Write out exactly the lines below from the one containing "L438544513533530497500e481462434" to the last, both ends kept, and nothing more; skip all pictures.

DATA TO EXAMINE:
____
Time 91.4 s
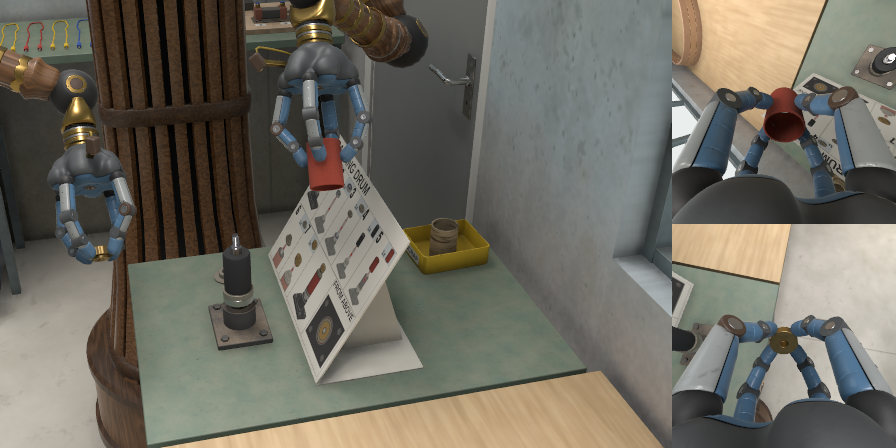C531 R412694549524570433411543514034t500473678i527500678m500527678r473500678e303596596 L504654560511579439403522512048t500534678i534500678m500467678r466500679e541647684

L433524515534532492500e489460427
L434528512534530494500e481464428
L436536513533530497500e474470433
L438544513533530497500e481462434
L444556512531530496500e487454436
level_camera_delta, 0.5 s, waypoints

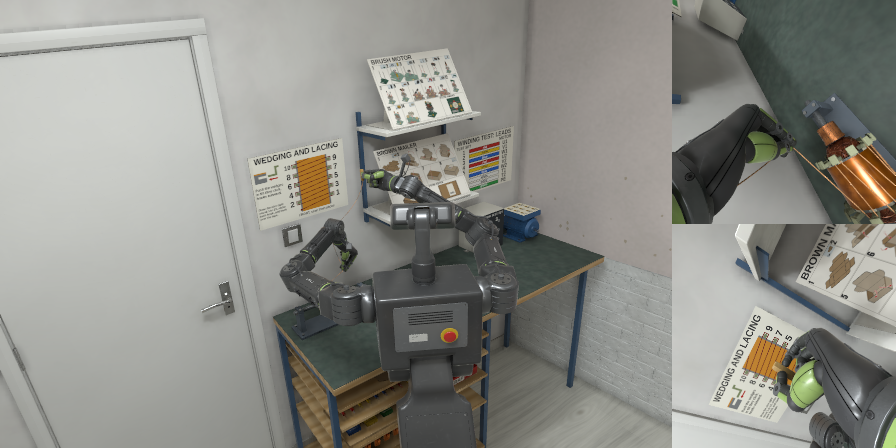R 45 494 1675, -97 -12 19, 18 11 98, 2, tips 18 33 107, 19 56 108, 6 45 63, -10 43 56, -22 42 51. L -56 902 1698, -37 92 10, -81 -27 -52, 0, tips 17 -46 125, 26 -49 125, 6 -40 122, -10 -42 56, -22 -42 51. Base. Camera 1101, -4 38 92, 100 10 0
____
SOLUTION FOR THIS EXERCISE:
L438544513533530497500e481462434
L444556512531530496500e487454436
level_camera_delta, 0.5 s, waypoints

R 45 494 1675, -97 -12 19, 18 11 98, 2, tips 18 33 107, 19 56 108, 6 45 63, -10 43 56, -22 42 51. L -56 902 1698, -37 92 10, -81 -27 -52, 0, tips 17 -46 125, 26 -49 125, 6 -40 122, -10 -42 56, -22 -42 51. Base. Camera 1101, -4 38 92, 100 10 0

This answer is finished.